You can execute a region by Helium: Execute cell (helium_execute_cell) or Helium: Execute Cell and Move command. Each cell has a clickable “Run Cell” phantom that appears next to the cell markers to run the cell.

Object inspection

Get Object Inspection by Helium: Get Object Inspection (whose command name is helium_get_object_inspection).

Autocomplete

You should be able to get autocomplete from the kernel from the time you connected. If you don't want autocomplete, set "complete" as false in setting file.

Other kernel manipulations

You can restart, shutdown, and interrupt process via Helium: Restart Kernel, Helium: Shutdown Kernel, Helium: Interrupt Kernel commands.

You can also run these command as a submenu of Helium: List Kernels command.

Motivation of development

Why using Jupyter?

We can execute code, retrieve results including images, get completions and object inspections by the Jupyter protocol regardless of the interpreter implementation of languages if it has Jupyter kernel.
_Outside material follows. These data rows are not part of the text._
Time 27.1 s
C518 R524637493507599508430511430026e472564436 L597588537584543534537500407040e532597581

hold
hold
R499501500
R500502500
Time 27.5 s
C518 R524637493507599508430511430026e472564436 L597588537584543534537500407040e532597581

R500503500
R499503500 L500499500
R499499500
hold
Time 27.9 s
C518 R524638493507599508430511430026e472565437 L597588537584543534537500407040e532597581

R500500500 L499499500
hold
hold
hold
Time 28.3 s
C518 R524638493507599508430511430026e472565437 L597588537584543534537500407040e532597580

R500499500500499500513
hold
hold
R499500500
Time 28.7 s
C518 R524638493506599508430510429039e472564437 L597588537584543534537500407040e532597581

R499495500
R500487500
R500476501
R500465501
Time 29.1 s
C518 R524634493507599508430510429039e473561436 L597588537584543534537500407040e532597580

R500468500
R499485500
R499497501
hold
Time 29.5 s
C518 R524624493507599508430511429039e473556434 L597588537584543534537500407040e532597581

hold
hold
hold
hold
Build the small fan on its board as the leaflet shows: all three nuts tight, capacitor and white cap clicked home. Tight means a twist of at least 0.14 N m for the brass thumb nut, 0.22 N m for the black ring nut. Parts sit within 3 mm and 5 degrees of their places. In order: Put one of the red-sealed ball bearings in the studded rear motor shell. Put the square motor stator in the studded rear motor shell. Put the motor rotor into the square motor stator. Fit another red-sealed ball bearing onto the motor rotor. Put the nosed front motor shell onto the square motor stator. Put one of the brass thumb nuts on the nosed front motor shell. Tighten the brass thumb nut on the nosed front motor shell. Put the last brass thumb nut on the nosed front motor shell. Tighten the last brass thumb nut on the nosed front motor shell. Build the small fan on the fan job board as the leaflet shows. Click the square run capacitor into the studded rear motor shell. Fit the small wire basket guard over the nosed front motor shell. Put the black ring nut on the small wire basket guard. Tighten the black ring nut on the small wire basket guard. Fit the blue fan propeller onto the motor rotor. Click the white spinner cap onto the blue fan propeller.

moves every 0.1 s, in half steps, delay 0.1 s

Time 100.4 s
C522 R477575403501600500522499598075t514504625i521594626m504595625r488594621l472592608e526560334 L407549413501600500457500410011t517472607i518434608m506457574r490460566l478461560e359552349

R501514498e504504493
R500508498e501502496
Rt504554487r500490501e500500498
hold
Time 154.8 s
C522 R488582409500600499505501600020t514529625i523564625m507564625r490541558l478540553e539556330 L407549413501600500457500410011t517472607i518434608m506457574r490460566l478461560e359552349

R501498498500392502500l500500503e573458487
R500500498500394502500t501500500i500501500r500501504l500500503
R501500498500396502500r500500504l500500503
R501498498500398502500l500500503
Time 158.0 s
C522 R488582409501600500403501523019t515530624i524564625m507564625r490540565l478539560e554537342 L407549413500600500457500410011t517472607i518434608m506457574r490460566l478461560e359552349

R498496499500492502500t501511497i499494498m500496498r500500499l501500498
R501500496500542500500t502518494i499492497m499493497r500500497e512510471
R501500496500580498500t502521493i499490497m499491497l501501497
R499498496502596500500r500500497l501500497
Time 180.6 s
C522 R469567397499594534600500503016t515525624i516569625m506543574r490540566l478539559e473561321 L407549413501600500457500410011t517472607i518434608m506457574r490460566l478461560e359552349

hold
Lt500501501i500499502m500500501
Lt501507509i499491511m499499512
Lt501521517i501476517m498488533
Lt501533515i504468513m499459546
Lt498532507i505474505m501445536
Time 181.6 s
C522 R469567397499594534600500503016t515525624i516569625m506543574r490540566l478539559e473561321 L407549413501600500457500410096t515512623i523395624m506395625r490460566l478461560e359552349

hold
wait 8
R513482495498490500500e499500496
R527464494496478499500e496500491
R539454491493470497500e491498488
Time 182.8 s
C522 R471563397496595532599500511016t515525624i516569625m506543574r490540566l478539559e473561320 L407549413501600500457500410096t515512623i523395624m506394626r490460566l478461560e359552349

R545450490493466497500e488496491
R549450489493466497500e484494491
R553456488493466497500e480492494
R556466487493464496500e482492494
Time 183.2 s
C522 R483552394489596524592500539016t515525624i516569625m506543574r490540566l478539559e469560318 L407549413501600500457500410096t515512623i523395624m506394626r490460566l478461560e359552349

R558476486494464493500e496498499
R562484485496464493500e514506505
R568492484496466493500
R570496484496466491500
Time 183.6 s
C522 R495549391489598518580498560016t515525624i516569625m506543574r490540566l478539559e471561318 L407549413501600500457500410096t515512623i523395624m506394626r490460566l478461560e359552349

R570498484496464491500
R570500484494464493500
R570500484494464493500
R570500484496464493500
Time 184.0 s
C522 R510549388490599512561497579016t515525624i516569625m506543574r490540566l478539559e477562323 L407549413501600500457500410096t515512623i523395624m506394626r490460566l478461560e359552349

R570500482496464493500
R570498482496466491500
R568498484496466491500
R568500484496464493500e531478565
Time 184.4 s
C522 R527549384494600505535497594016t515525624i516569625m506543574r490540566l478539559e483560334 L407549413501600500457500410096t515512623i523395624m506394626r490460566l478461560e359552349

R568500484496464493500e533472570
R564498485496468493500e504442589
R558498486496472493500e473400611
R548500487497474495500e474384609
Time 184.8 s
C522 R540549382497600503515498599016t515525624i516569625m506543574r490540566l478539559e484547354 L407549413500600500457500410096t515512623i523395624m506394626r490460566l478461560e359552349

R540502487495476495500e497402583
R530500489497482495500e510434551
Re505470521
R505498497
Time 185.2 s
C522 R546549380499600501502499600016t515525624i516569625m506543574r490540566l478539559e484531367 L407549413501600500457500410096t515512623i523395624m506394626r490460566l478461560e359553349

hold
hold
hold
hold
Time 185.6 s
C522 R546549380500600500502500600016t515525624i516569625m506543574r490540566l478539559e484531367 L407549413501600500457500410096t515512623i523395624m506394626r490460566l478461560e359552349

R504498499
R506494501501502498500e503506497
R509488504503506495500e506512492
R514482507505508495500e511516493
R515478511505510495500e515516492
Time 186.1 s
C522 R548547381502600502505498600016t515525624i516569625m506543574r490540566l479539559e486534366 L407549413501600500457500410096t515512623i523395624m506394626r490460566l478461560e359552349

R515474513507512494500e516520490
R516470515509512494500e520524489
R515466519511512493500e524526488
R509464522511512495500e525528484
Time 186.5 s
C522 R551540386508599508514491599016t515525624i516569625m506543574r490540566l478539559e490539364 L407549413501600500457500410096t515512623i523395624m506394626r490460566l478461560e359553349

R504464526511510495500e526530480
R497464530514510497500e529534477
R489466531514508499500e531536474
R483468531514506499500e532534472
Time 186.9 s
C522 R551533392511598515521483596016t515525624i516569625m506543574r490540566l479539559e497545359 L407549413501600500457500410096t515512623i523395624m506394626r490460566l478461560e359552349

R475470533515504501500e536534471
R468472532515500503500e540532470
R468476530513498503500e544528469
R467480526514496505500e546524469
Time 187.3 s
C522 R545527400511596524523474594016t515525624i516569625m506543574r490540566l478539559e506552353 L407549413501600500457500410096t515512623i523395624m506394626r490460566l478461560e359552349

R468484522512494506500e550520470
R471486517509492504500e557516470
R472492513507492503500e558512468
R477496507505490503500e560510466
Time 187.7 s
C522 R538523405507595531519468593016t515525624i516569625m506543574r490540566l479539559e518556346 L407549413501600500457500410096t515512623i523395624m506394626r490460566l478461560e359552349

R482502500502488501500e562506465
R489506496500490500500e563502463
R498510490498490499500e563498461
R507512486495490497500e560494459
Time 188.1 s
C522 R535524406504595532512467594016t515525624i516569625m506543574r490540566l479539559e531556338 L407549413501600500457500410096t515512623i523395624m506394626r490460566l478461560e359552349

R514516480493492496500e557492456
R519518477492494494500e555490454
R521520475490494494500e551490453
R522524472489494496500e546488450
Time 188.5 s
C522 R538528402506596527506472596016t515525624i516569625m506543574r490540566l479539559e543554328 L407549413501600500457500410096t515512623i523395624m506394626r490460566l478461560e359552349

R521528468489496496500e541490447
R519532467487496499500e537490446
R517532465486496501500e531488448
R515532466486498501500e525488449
If we try to do that by directly running interpreters there should be several interpreter-specific problems, but we can entrust the kernel maintainers on language-specific problems by using Jupyter.

Why not using Jupyter Notebook?

I admit Jupyter Notebook is a powerful tool for instantly sharing small analysis work, exploring data or APIs, or making executable tutorials. Yes, I often use it, too. However, in my opinion, it is not suited for projects with large code bases. I want to jumpt across files instantly, make modules organized (not saved as .ipynbs), kick scripts with various parameters, and make project code more reusable and reproducible… but still I want to edit them with interactive feedback.